Dealing with values instead of references has a couple of very nice benefits

• Clear ownership/lifetime semantics
• Equational reasoning

Clear Semantics

Who owns foo?

foo_t * foo_factory ();

foo_t * foo = foo_factory();

Is this better?

std::shared_ptr<foo_t> foo_factory ();

std::shared_ptr<foo_t> foo = foo_factory();

That depends on whether you're partial to global state....

Equational Reasoning

foo_t * foo_factory ();
void foo_user (foo_t * f);

void some_function () {
    foo_t * foo = foo_factory();
    foo_user(foo);

    // What can I say about foo here?

    /* more code ... */
}

With value types, you only have to reason about the values in the code front of you.

With reference types, you must simultaneously reason about code that mutates the values elsewhere.

Part 2

Why Polymorphism?

Code reuse of course!

Q: How does the author of this function intend its users to use it?

bool my_predicate (some_t obj);

A: Non-polymorphically. You have to give me a some_t object, or get sliced. Not terribly reusable with other types.

Q: How about this one?

bool my_predicate (const base_t & obj);

A: Runtime-polymorphically. You can give me any base_t-derived object by reference. The function is now more reusable, but you must use inheritance. Yuck!

Q: Or this?

template <typename T>
bool my_predicate (T obj);

A: Compile-time-polymorphically. You can give me any object whose type can be used to instantiated the template. The function is now even more reusable, but you must use metaprogramming. Gross!

Q: Is this an example of polymorphism?

struct base { virtual ~base () {} };
struct derived : base { virtual int foo () { return 42; } };

void some_function () {
    base * b_pointer = new derived;
    requires_foo(static_cast<derived*>(b_pointer)); // <-- this here
}

A: No! Polymorphism means using one type as if it were another type. Here, we have to cast to make the type we have look like the type expected in the interface to foo().

(Problems with) Inheritance as Runtime Polymorphism

The inheritance mechanism gives us polymorphism, but we must either:

• Limit ourselves to a single interface found in the base class:

struct base
{ virtual int foo () const = 0; };

struct derived : base
{
    virtual int foo () const
    { return 42; }

    float bar () const
    { return 3.0f; }
};

void some_function () {
    base * b_pointer = new derived;
    uses_foo(b_pointer);    // Yay!
    // uses_bar(b_pointer); // Aww...
}

Note that the "base" could use multiple inheritance, as long as the symbols in all the multiply inherited bases do not collide.

OR

• Use multiple inheritance to bolt on multiple interfaces:

struct base { virtual ~base() {} };
struct has_foo : virtual base { virtual int foo () { return 42; } };
struct has_bar : virtual base { virtual float bar () { return 3.0f; } };
struct derived : has_foo, has_bar {};

void some_function () {
    base * b_pointer = new derived;
    uses_foo(dynamic_cast<has_foo*>(b_pointer)); // Wait, but...
    uses_bar(dynamic_cast<has_bar*>(b_pointer)); // Aww...
}

Which leads to the "diamond of death",

which leads to virtual inheritance,

which leads to fear,

which leads to anger,

... you get it.

More importantly, we have actually given up polymorphism by doing this; we must carry around the information that b_pointer contains interfaces not found in base.

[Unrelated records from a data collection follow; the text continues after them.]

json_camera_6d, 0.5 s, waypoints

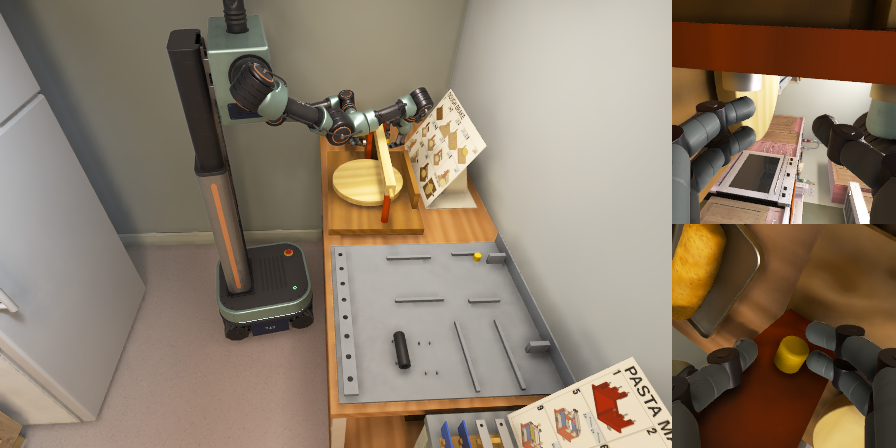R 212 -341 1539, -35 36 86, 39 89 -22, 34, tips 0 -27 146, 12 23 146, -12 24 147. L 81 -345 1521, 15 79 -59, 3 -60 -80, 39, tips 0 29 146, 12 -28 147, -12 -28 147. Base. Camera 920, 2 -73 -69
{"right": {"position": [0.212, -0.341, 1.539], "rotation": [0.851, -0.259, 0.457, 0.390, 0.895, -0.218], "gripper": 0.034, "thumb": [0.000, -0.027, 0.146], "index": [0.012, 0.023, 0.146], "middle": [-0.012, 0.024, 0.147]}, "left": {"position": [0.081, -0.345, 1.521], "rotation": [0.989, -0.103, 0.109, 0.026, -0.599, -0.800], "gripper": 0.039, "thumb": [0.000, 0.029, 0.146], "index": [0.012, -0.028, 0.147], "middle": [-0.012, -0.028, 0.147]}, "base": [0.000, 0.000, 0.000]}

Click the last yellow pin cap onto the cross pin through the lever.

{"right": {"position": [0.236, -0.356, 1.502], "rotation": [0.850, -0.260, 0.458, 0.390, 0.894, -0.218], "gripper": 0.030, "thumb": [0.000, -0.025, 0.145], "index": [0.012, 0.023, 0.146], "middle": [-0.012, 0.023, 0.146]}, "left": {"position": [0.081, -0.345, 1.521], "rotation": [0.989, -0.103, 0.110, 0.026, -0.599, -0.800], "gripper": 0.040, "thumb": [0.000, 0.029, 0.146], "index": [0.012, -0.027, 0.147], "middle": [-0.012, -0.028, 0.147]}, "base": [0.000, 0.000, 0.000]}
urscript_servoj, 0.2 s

We cannot make classes from different class hierarchies conform to a common interface, because they have no common base to use when passing them.

struct int_foo
{
    virtual int foo () { return 42; }
    virtual void log () const;
};
struct float_foo
{
    virtual float foo () { return 3.0f; }
    virtual void log () const;
};

Note that int_foo and float_foo both have a member

void log() const.

So, we ditch code reuse in the case of logging:

void log_to_terminal (const int_foo & loggee);
void log_to_terminal (const float_foo & loggee);

Or we resort to ugly hacks:

struct log_base { virtual void log () const; };
struct int_foo : log_base {/*...*/}; 
struct float_foo : log_base {/*...*/}; 
void log_to_terminal (const log_base & loggee);

We cannot easily separate interface and implementation without using multiple inheritance.

Virtual functions can be tricky to get right, especially in large class heirarchies.

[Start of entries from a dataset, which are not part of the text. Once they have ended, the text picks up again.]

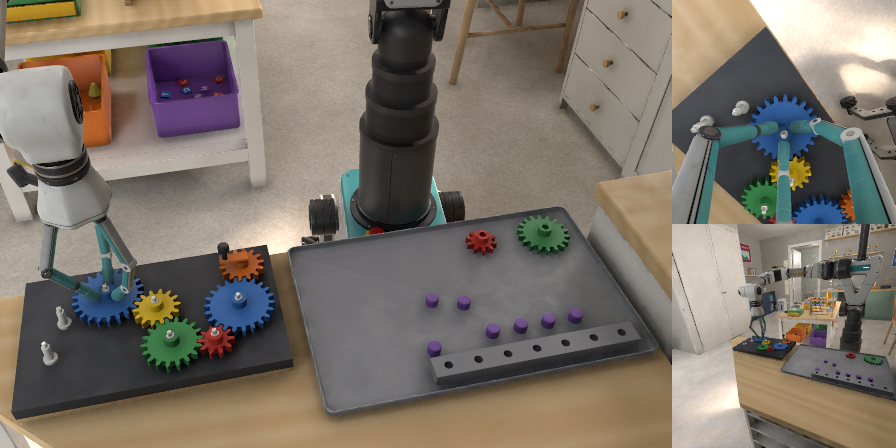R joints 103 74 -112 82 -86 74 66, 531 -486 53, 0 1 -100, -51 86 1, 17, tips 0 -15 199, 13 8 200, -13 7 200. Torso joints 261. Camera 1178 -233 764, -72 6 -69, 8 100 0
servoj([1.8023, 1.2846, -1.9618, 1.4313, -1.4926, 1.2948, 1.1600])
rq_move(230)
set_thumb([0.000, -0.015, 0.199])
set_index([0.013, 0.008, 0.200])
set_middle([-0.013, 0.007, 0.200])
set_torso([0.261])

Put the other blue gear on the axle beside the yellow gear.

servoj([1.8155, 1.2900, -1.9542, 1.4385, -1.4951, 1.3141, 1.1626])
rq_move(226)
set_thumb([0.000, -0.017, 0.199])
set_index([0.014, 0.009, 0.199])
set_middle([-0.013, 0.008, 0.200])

• We've all seen lots of these problems in real code.
• C++11's override and final help.
• There is frequently a question of whether or not a given type's virtual function implementation should call its base class's version of the same function.

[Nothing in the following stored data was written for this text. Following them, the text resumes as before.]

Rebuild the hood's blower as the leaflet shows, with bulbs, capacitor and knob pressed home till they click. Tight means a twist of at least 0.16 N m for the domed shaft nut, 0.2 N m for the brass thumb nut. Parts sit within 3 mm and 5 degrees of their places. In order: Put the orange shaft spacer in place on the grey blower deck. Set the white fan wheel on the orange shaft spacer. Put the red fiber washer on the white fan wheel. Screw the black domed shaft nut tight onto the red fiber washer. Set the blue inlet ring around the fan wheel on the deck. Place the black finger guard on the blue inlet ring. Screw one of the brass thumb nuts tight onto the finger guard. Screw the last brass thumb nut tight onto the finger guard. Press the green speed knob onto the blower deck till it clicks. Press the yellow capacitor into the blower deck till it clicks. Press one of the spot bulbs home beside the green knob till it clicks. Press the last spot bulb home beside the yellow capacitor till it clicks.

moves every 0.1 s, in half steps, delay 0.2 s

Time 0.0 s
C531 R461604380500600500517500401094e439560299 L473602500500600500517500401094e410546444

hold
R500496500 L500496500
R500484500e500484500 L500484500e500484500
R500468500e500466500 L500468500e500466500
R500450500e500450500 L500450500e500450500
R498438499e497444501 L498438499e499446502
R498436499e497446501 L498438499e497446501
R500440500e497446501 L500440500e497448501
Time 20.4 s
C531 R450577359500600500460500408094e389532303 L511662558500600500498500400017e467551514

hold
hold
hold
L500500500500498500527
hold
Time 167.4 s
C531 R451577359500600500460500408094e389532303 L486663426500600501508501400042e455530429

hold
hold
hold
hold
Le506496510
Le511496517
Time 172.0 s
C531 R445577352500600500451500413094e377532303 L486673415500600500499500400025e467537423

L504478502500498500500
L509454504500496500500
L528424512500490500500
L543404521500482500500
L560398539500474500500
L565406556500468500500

In addition to all the above limitations, we are limited in which interfaces we give to which types by our choice of base class(es).

Inheritance imposes very tight coupling; it is not possible to have unrelated types with the same interfaces used interchangably.

We must always take parameters by reference to use runtime polymorphism. There go our nice benefits from value semantics.

A Quick Case Study: Widgets and Layouts

Widgets are UI elements (buttons, text boxes, etc.).

Layouts place widgets in the UI.

A layout can contain widgets.

A layout can contain sublayouts.

Using inheritance, you are all but locked in to giving layouts and widgets a common base,

... even though that makes no sense.

(Problems with) Templates as Compile-time Polymorphism

The Classic Problems

• Metaprogramming requires a large body of knowledge about a large number of obscure language rules, and even more obscure TMP-specific tricks.

• Metaprogramming heavy code is hard to maintain. This is true for experts, but is moreso in a team of varying skill levels.

• Metaprogramming might be simply impossible to use where you work (even if you wanted to).

• Compile times and object code size can get away from you if you're not careful.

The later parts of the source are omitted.